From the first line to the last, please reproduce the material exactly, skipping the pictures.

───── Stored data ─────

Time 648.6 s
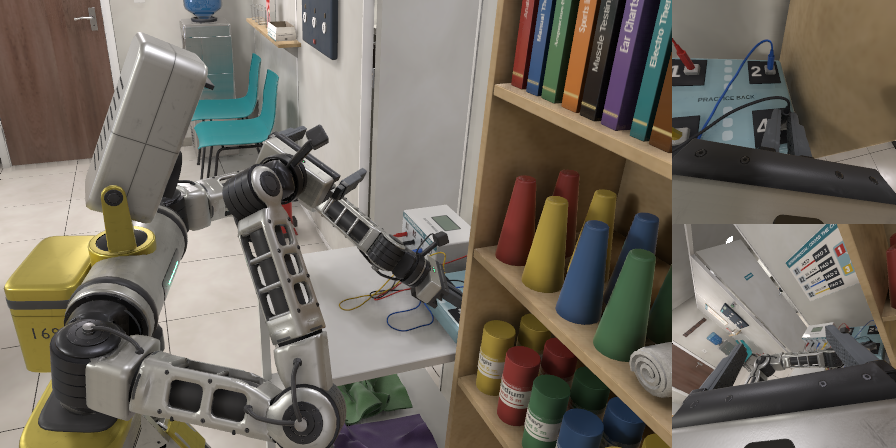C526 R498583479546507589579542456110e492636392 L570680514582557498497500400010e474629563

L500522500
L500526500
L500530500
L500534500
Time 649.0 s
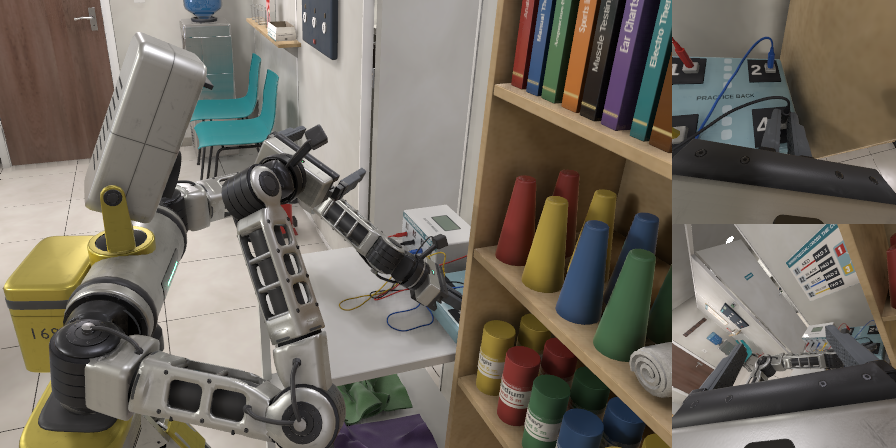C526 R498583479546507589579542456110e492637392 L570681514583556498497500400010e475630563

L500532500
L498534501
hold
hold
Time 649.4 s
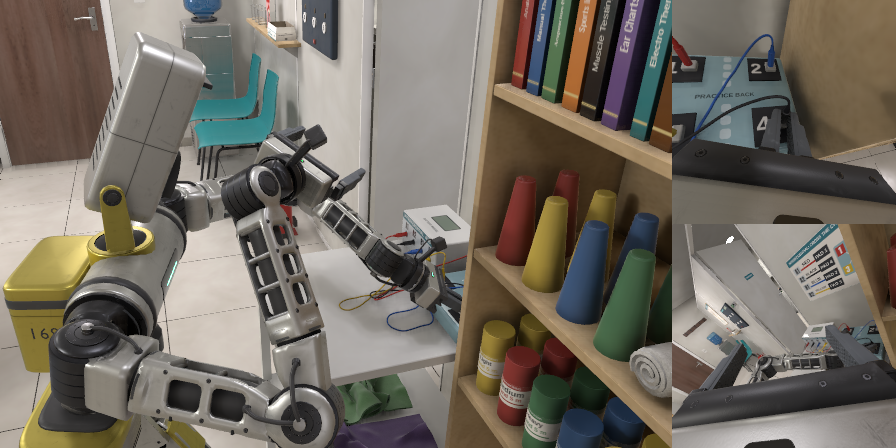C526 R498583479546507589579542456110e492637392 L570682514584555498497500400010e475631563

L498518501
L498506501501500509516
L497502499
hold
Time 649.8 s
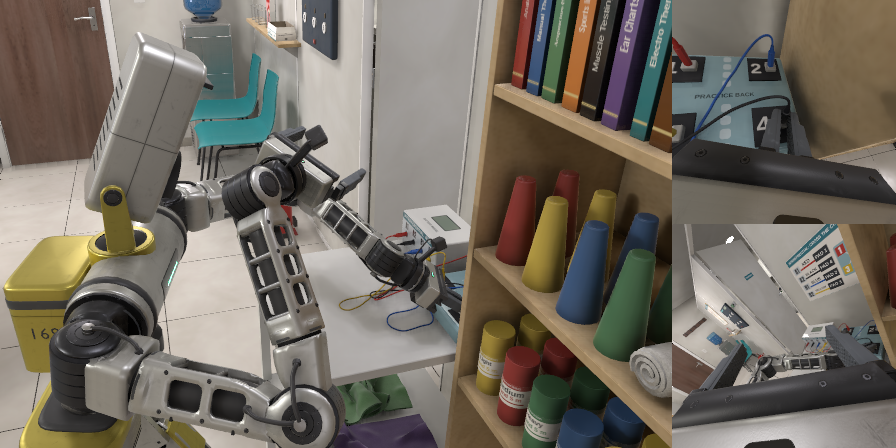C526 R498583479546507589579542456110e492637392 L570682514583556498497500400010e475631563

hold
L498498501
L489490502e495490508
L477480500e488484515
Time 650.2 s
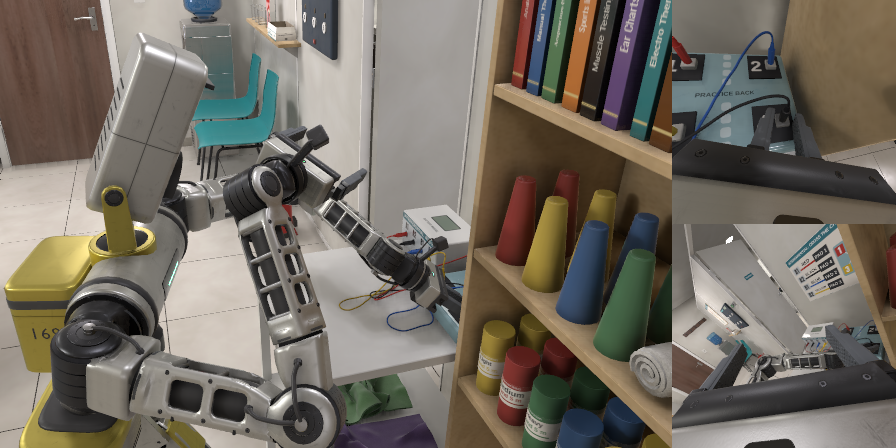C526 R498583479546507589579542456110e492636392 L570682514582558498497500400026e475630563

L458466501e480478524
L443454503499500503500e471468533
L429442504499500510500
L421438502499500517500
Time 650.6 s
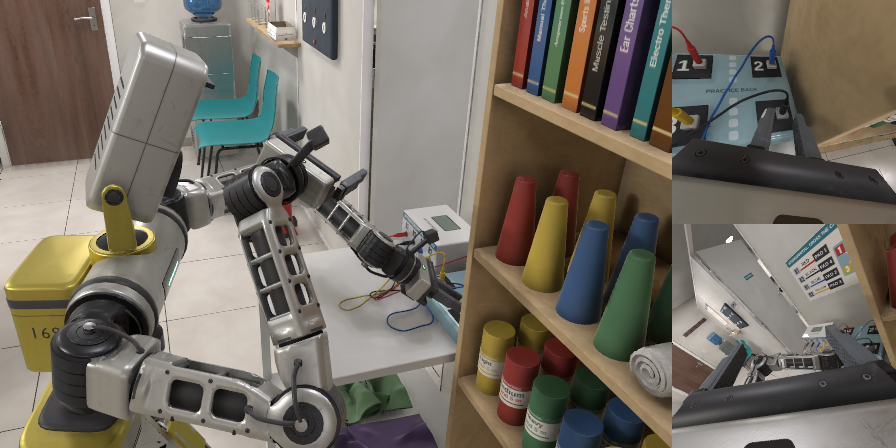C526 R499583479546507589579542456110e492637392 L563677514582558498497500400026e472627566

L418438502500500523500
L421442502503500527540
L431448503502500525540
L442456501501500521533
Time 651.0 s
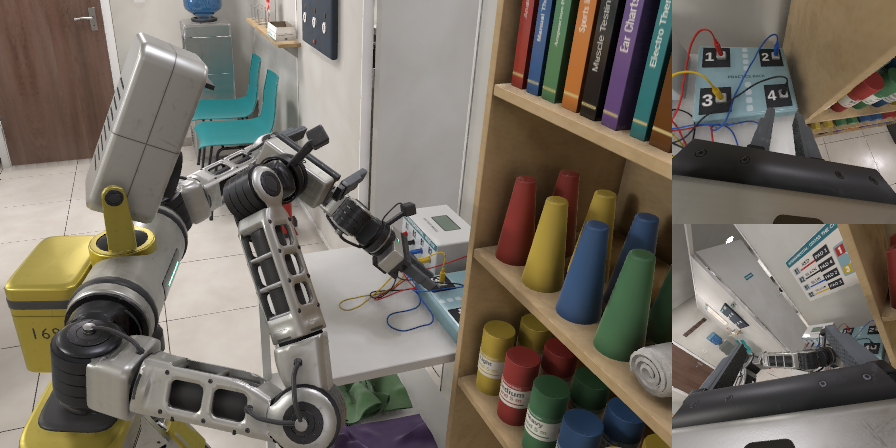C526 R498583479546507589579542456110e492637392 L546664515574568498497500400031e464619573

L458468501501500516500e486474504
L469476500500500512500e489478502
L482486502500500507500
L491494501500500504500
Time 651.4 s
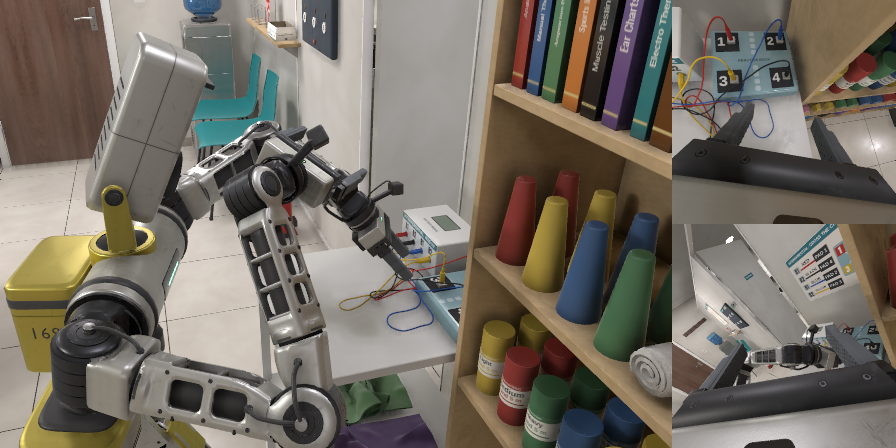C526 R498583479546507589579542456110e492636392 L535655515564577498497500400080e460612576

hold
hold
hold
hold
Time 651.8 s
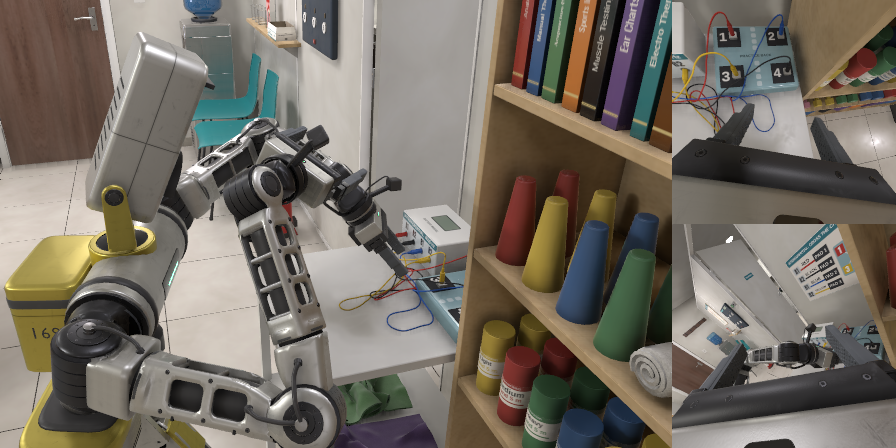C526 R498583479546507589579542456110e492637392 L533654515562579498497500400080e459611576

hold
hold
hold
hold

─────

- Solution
Time 648.6 s
C526 R498583479546507589579542456110e492636392 L570680514582557498497500400010e474629563

L500522500
L500526500
L500530500
L500534500
Time 649.0 s
C526 R498583479546507589579542456110e492637392 L570681514583556498497500400010e475630563

L500532500
L498534501
hold
hold
Time 649.4 s
C526 R498583479546507589579542456110e492637392 L570682514584555498497500400010e475631563

L498518501
L498506501501500509516
L497502499
hold
Time 649.8 s
C526 R498583479546507589579542456110e492637392 L570682514583556498497500400010e475631563

hold
L498498501
L489490502e495490508
L477480500e488484515
Time 650.2 s
C526 R498583479546507589579542456110e492636392 L570682514582558498497500400026e475630563

L458466501e480478524
L443454503499500503500e471468533
L429442504499500510500
L421438502499500517500
Time 650.6 s
C526 R499583479546507589579542456110e492637392 L563677514582558498497500400026e472627566

L418438502500500523500
L421442502503500527540
L431448503502500525540
L442456501501500521533
Time 651.0 s
C526 R498583479546507589579542456110e492637392 L546664515574568498497500400031e464619573

L458468501501500516500e486474504
L469476500500500512500e489478502
L482486502500500507500
L491494501500500504500
Time 651.4 s
C526 R498583479546507589579542456110e492636392 L535655515564577498497500400080e460612576

hold
hold
hold
hold
Time 651.8 s
C526 R498583479546507589579542456110e492637392 L533654515562579498497500400080e459611576

hold
hold
hold
hold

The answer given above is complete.